Clearly, an authentication token, especially one that controls deployment to production, is very sensitive information, so it's worthwhile to familiarize oneself with the protections GitLab offers.

Masking an environment variable protects the variable from being seen in the console output. It is easy to imagine a scenario where an error message (or just a simple scripting mistake) could lead to this kind of information being printed to the console, and once the toothpaste is out of the tube and on the internet, there's no putting it back in--you have to revoke that token and generate a new one. Masking prevents this easy-to-make security mistake.

Protecting an environment variable is a kind of access control. A protected environment variable can only be used in protected branches or on protected tags, and it can't be seen by all contributors.

A critically sensitive authentication token like an NPM publish token should be both protected and masked.
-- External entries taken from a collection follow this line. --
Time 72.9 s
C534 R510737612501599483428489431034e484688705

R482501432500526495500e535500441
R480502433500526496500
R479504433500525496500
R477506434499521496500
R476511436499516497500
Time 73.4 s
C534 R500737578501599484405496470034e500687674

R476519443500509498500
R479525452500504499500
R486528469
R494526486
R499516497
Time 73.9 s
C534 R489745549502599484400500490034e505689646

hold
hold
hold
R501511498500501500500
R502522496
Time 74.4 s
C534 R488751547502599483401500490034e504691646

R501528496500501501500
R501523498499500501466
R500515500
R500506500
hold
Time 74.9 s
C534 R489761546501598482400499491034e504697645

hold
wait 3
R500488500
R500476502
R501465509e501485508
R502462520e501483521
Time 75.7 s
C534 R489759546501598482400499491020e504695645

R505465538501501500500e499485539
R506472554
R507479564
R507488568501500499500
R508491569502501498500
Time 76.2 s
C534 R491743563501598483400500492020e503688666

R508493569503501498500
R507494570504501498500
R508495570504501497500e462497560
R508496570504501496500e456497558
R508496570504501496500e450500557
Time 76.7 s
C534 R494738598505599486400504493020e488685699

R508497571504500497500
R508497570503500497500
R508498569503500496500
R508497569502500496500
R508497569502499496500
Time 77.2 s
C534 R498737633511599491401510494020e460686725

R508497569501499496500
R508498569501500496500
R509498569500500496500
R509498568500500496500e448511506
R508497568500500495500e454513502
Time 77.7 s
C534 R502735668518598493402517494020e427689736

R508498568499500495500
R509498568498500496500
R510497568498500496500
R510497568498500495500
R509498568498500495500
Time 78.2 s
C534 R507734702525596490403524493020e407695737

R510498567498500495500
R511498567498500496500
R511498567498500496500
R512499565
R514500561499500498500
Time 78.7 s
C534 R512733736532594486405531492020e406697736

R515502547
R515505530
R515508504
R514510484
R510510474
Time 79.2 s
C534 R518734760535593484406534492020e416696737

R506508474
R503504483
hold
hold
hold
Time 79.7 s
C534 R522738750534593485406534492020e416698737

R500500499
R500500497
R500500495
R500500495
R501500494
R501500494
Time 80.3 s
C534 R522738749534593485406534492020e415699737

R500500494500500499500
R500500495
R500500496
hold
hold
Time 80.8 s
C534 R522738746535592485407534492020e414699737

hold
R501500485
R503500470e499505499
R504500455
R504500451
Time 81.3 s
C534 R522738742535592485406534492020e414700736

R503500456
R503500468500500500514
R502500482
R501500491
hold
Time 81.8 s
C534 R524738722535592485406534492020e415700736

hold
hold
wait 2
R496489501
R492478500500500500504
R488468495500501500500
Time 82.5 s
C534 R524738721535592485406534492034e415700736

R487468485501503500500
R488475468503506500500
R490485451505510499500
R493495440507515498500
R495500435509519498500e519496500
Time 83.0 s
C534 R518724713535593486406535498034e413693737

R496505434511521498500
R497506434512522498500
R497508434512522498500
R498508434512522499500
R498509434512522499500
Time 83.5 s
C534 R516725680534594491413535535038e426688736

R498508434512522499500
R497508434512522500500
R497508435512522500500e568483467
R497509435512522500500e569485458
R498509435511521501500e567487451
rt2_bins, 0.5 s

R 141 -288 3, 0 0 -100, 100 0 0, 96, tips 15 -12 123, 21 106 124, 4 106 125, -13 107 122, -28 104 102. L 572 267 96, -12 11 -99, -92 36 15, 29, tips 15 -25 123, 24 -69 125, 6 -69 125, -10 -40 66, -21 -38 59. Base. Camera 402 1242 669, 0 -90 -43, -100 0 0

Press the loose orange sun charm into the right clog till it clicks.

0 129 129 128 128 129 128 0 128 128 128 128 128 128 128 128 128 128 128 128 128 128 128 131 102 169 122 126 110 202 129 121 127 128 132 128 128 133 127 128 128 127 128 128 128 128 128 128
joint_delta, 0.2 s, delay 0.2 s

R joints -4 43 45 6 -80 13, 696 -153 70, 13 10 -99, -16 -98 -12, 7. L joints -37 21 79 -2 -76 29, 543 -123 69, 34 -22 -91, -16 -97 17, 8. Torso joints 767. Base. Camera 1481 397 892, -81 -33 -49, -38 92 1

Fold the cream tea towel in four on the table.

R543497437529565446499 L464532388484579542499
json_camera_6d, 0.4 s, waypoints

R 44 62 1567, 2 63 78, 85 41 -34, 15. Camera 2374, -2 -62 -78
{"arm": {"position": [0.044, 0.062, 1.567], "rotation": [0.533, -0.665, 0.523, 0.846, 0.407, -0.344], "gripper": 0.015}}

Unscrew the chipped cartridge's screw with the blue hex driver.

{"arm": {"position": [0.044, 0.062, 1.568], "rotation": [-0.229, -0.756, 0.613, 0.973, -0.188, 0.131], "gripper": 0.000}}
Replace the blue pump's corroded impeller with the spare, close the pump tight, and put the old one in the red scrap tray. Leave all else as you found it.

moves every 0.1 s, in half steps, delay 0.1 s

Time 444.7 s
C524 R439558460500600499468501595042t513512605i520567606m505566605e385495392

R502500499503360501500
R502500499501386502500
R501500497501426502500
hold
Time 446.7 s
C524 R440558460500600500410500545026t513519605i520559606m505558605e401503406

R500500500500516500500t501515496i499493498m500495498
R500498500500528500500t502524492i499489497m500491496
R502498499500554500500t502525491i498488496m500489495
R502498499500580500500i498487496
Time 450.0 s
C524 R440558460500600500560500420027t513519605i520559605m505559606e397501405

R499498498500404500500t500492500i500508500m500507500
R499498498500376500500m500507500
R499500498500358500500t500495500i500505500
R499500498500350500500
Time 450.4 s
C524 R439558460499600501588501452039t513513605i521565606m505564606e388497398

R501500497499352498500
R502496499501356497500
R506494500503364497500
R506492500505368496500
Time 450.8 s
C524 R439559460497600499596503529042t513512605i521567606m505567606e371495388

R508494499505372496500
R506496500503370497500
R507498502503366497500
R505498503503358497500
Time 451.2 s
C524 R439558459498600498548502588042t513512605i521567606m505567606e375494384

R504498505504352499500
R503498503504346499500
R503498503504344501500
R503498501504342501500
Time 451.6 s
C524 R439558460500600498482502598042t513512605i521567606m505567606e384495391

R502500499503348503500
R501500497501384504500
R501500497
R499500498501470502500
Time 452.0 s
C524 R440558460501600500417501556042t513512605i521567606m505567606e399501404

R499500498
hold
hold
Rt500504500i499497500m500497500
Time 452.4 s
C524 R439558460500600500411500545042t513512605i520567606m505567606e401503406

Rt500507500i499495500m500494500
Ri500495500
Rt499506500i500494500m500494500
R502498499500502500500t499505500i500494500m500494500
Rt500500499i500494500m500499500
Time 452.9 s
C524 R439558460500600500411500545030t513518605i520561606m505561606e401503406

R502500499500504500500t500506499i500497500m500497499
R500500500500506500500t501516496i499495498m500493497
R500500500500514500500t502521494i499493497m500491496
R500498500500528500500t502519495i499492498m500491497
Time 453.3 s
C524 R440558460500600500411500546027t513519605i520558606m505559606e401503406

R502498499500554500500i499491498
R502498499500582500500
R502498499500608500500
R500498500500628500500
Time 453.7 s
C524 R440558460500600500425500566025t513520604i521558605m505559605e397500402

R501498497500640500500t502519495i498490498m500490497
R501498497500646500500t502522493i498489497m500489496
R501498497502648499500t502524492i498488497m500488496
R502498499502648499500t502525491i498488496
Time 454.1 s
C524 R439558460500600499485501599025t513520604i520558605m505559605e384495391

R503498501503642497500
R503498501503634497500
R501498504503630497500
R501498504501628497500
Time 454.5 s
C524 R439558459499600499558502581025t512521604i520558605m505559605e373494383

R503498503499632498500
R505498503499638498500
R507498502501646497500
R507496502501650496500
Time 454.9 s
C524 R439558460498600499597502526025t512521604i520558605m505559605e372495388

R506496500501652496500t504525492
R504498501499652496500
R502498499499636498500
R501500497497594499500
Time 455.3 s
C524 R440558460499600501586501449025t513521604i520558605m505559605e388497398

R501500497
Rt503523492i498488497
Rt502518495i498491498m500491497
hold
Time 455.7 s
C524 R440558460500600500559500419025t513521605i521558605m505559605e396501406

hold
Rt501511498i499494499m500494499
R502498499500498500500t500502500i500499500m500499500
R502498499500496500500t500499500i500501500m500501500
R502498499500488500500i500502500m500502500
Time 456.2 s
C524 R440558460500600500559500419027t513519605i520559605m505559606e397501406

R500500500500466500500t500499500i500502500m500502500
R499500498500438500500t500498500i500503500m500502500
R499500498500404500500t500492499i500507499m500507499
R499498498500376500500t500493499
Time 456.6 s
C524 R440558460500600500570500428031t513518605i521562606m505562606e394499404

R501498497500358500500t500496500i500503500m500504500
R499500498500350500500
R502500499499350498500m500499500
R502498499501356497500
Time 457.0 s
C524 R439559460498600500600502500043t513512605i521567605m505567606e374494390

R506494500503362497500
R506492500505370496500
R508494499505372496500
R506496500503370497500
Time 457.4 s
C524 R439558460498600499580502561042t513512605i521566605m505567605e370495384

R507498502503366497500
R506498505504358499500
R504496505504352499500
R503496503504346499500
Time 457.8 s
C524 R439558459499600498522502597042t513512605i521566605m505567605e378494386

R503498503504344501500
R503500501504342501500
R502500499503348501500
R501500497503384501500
Set up the pipeline with your .gitlab.yml

This is the easy part. Copy the following text and save it to a file called .gitlab.yml

.gitlab.yml

image: node:latest
stages:
  - deploy

deploy:
  stage: deploy
  script:
    - echo "//registry.npmjs.org/:_authToken=${NPM_TOKEN}" >> .npmrc
    - npm publish

Just to break it down: This file grabs an image that has node installed. It deploys by creating a file called .npmrc that defines where our registry is and what our authentication token is based on the environment variable NPM_TOKEN we created earlier. With that file in place, npm publish will run.

Celebrate

Update your package.json with a fresh version number to make sure the push succeeds, then commit and push the new .gitlab.yml and the edited package.json. The pipeline will succeed every time you increment the version number.